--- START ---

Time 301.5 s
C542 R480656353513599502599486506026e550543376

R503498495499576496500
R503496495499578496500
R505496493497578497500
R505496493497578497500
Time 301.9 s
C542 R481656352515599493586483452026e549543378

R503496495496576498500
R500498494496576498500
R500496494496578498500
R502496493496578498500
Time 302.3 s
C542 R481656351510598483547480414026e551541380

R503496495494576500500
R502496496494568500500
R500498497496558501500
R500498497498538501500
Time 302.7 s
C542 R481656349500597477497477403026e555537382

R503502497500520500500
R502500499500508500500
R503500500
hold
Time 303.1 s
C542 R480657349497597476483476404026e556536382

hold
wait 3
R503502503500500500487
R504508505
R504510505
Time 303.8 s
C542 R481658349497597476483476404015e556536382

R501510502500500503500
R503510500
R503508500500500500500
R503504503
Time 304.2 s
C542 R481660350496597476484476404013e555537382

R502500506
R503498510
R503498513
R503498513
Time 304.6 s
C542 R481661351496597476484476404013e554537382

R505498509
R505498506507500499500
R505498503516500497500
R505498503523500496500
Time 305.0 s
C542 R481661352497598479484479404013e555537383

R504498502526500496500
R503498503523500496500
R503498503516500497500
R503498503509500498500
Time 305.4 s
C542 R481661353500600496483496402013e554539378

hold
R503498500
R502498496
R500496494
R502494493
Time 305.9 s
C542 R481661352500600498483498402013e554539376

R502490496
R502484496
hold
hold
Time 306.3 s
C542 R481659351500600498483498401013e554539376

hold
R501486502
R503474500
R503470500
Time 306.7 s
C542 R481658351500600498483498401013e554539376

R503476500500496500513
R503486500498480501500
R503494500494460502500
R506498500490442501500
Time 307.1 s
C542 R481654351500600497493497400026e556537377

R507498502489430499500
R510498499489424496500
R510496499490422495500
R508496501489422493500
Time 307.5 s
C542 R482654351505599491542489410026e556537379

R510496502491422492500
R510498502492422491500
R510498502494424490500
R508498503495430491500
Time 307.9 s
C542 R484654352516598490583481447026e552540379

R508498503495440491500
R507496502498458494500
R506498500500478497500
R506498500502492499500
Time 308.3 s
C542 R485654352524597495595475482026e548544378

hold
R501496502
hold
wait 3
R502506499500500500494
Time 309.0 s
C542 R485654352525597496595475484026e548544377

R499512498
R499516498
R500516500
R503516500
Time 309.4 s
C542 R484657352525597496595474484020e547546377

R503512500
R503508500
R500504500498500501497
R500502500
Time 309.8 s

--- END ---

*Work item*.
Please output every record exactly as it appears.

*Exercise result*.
Time 301.5 s
C542 R480656353513599502599486506026e550543376

R503498495499576496500
R503496495499578496500
R505496493497578497500
R505496493497578497500
Time 301.9 s
C542 R481656352515599493586483452026e549543378

R503496495496576498500
R500498494496576498500
R500496494496578498500
R502496493496578498500
Time 302.3 s
C542 R481656351510598483547480414026e551541380

R503496495494576500500
R502496496494568500500
R500498497496558501500
R500498497498538501500
Time 302.7 s
C542 R481656349500597477497477403026e555537382

R503502497500520500500
R502500499500508500500
R503500500
hold
Time 303.1 s
C542 R480657349497597476483476404026e556536382

hold
wait 3
R503502503500500500487
R504508505
R504510505
Time 303.8 s
C542 R481658349497597476483476404015e556536382

R501510502500500503500
R503510500
R503508500500500500500
R503504503
Time 304.2 s
C542 R481660350496597476484476404013e555537382

R502500506
R503498510
R503498513
R503498513
Time 304.6 s
C542 R481661351496597476484476404013e554537382

R505498509
R505498506507500499500
R505498503516500497500
R505498503523500496500
Time 305.0 s
C542 R481661352497598479484479404013e555537383

R504498502526500496500
R503498503523500496500
R503498503516500497500
R503498503509500498500
Time 305.4 s
C542 R481661353500600496483496402013e554539378

hold
R503498500
R502498496
R500496494
R502494493
Time 305.9 s
C542 R481661352500600498483498402013e554539376

R502490496
R502484496
hold
hold
Time 306.3 s
C542 R481659351500600498483498401013e554539376

hold
R501486502
R503474500
R503470500
Time 306.7 s
C542 R481658351500600498483498401013e554539376

R503476500500496500513
R503486500498480501500
R503494500494460502500
R506498500490442501500
Time 307.1 s
C542 R481654351500600497493497400026e556537377

R507498502489430499500
R510498499489424496500
R510496499490422495500
R508496501489422493500
Time 307.5 s
C542 R482654351505599491542489410026e556537379

R510496502491422492500
R510498502492422491500
R510498502494424490500
R508498503495430491500
Time 307.9 s
C542 R484654352516598490583481447026e552540379

R508498503495440491500
R507496502498458494500
R506498500500478497500
R506498500502492499500
Time 308.3 s
C542 R485654352524597495595475482026e548544378

hold
R501496502
hold
wait 3
R502506499500500500494
Time 309.0 s
C542 R485654352525597496595475484026e548544377

R499512498
R499516498
R500516500
R503516500
Time 309.4 s
C542 R484657352525597496595474484020e547546377

R503512500
R503508500
R500504500498500501497
R500502500
Time 309.8 s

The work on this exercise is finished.